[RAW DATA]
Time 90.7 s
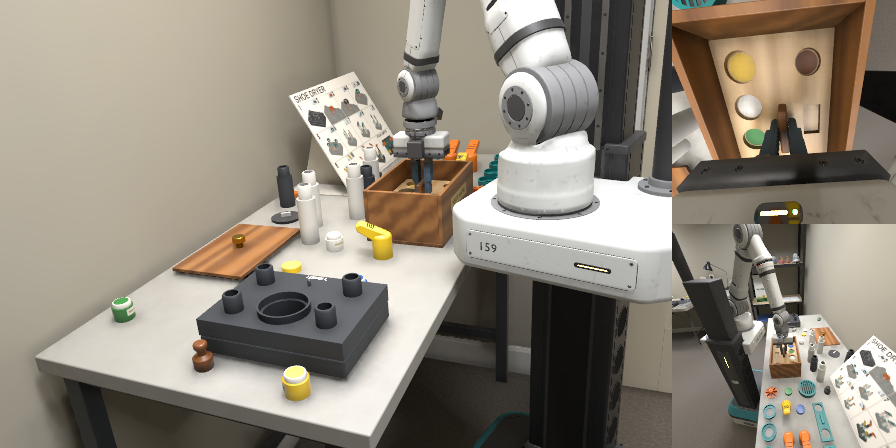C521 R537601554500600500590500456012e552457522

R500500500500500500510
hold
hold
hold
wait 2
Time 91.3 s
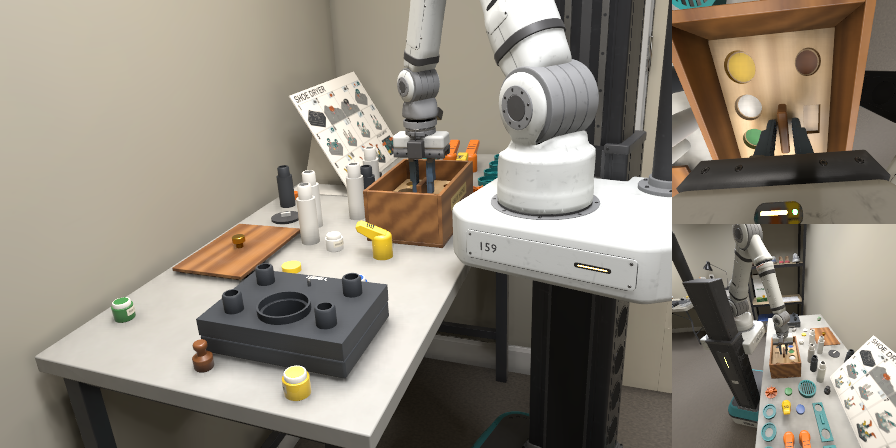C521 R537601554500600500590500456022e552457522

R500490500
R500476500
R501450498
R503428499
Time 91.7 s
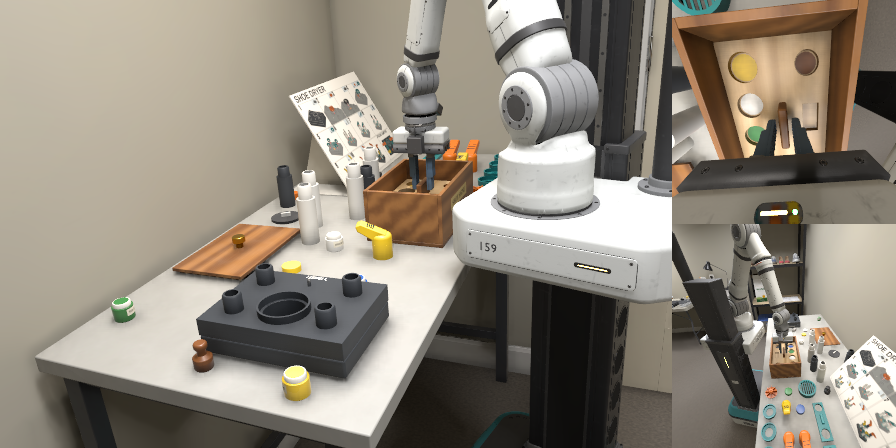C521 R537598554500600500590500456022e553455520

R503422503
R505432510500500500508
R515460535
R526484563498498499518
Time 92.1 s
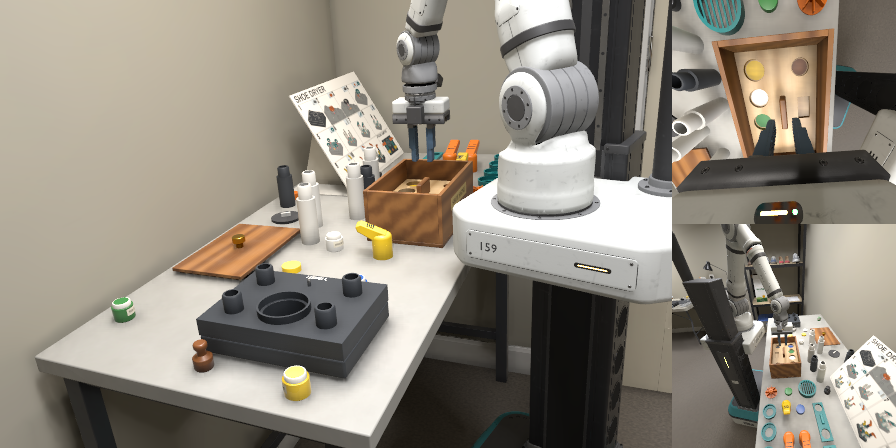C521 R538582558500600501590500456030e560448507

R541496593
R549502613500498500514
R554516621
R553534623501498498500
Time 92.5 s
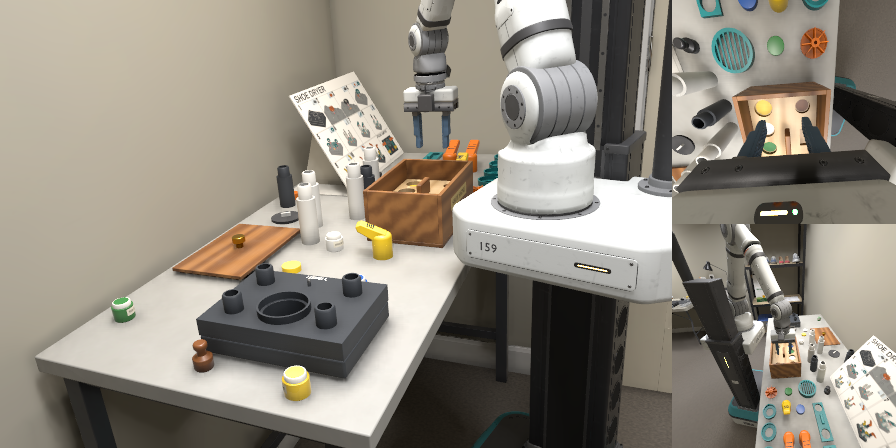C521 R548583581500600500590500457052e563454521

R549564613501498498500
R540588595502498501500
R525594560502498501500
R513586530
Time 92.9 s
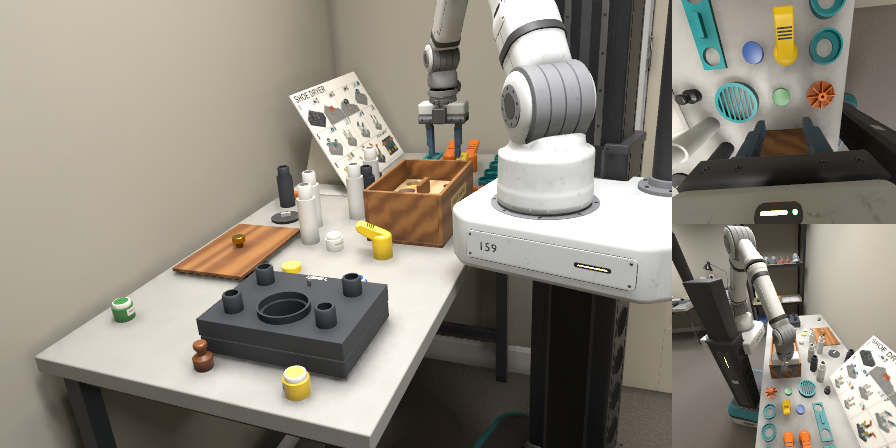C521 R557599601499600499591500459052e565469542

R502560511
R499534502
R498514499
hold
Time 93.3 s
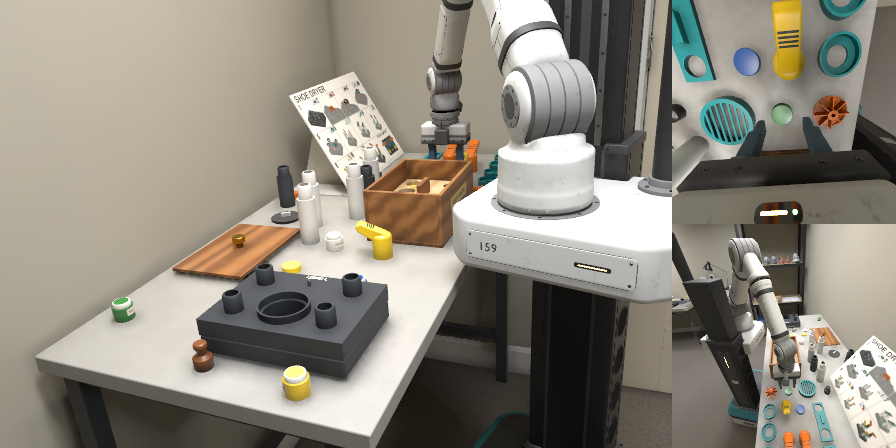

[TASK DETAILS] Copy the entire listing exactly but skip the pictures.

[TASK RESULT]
Time 90.7 s
C521 R537601554500600500590500456012e552457522

R500500500500500500510
hold
hold
hold
wait 2
Time 91.3 s
C521 R537601554500600500590500456022e552457522

R500490500
R500476500
R501450498
R503428499
Time 91.7 s
C521 R537598554500600500590500456022e553455520

R503422503
R505432510500500500508
R515460535
R526484563498498499518
Time 92.1 s
C521 R538582558500600501590500456030e560448507

R541496593
R549502613500498500514
R554516621
R553534623501498498500
Time 92.5 s
C521 R548583581500600500590500457052e563454521

R549564613501498498500
R540588595502498501500
R525594560502498501500
R513586530
Time 92.9 s
C521 R557599601499600499591500459052e565469542

R502560511
R499534502
R498514499
hold
Time 93.3 s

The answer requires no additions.